Wet Leg
MOISTURIZER
Domino/GoodToGo (VÖ: 11.7.)
Bitte gut eincremen: Die Postpunk-Retterinnen meistern das zweite Album mit Bravour.
Wie soll man weitermachen, wenn man im Debütalbum ein paar Monsterhits auf die Welt losgelassen hat? Nicht ohne Grund gilt das zweite Album als Herausforderung – entwickelt man sich weiter? Bleibt man bei dem Sound, der so gut funktioniert hat? Egal, welchen Weg man auch gehen will, beide bergen die Gefahr, von den Jublern zerrissen, oder noch schlimmer, ignoriert zu werden.
Und Wet Leg? Haben sich für einen Zwischenweg entschieden: Spuren der unglaublich eingängigen Hooks, die „Wet Dream“ und „Chaise Longue“ zu Hits gemacht haben, sind noch da. Aber insgesamt ist alles roher, rougher, ungeschliffener.
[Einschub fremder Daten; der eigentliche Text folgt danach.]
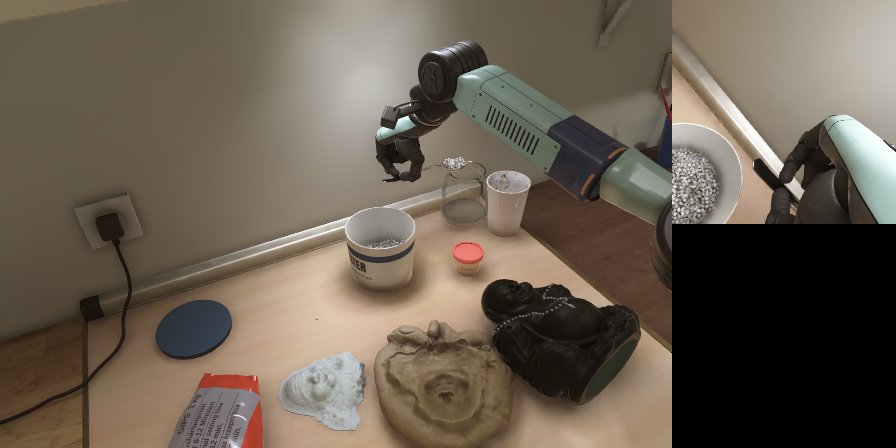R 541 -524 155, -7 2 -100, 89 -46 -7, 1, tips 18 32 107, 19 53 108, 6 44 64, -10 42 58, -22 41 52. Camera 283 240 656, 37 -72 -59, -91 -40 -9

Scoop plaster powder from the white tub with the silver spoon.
Ein bisschen punkiger, wenn auch nicht immer vom Sound – da wäre etwa das verträumte Liebeslied „Davina McCall“ –, aber mindestens doch vom Vibe.
Am besten klingt das Quintett aber immer noch, wenn sie bestechend akkurat ihre Aggressionen rauslassen, so etwa auf „Catch These Fists“, dem aus hungrigem Begehren bestehenden Sexsong des Jahres „Pillow Talk“, oder das herrlich fese „Mangetout“, ein Song wie eine zuckersüße Dampfwalze. Apropos zuckersüß: Ganz groß wird es, wenn Sängerin Rhian Teasdale von der Liebe singt. So etwa auf „Pond Song“: „I’ve never been so deep in love!“ Oder auf „Pokemon“: „I don’t wanna go slow!“ Genau diesen Spirit brauchen wir wahrscheinlich in einem Sommer zwischen multiplen Krisen, Weltuntergangsszenarien und Hunger auf Leben.
Diese Review erschien zuerst im Musikexpress 08/2025.